Cochliobolus victoriae is a necrotrophic fungus that produces a host-selective toxin called victorin. Victorin is considered to be host selective because it has been known to affect only certain allohexaploid oat cultivars containing the dominant Vb gene. Oat cultivars containing Vb are also the only genotypes susceptible to C. victoriae. Assays were developed to screen the “nonhost” plant of C. victoriae, Arabidopsis thaliana, for victorin sensitivity.

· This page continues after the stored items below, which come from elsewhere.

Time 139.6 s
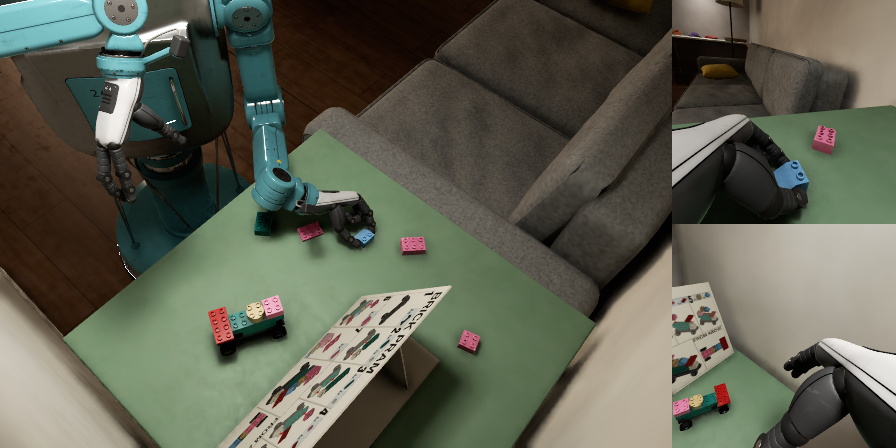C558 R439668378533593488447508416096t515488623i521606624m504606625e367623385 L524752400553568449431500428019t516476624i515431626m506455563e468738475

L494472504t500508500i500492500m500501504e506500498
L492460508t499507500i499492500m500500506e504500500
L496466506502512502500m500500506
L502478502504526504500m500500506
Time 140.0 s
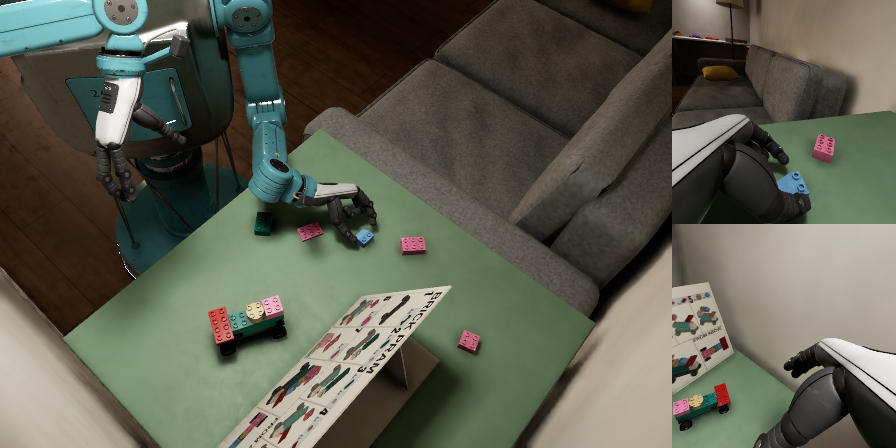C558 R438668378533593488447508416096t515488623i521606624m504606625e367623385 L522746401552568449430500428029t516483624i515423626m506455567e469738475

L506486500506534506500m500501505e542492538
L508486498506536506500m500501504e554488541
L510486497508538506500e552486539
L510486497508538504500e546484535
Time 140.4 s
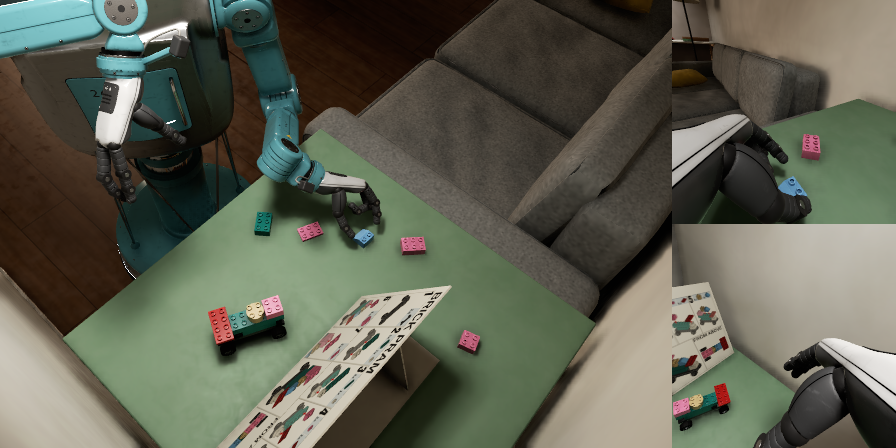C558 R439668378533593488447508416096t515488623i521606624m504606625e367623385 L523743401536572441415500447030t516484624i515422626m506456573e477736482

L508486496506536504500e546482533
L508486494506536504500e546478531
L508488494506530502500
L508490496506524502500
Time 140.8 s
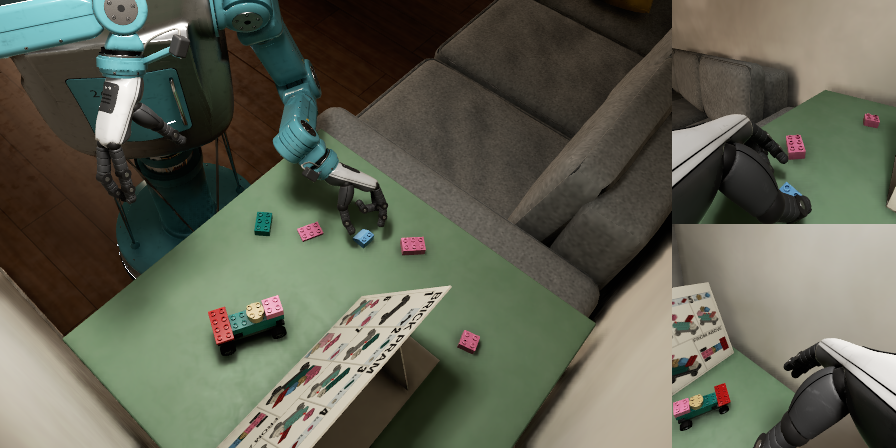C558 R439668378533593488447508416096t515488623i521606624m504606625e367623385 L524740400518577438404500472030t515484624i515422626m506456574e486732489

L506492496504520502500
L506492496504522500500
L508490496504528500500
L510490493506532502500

Sensitivity to victorin was identified in six of 433 bulk populations of Arabidopsis. In crosses of Col-4 (victorin-insensitive) × victorin-sensitive Arabidopsis ecotypes, victorin sensitivity segregated as a single dominant locus, as it does in oats. This Arabidopsis locus was designated LOV, for locus orchestrating victorin effects. Allelism tests indicate that LOV loci are allelic or closely linked in all six victorin-sensitive ecotypes identified. LOV was localized to the north arm of Arabidopsis thaliana chromosome I. The victorin-sensitive Arabidopsis line LOV1 but not the victorin-insensitive line Col-4 was susceptible to C. victoriae infection. Consequently, the LOV gene appears to be a genetically dominant, disease susceptibility gene.


Additional keywords: host-selective toxin.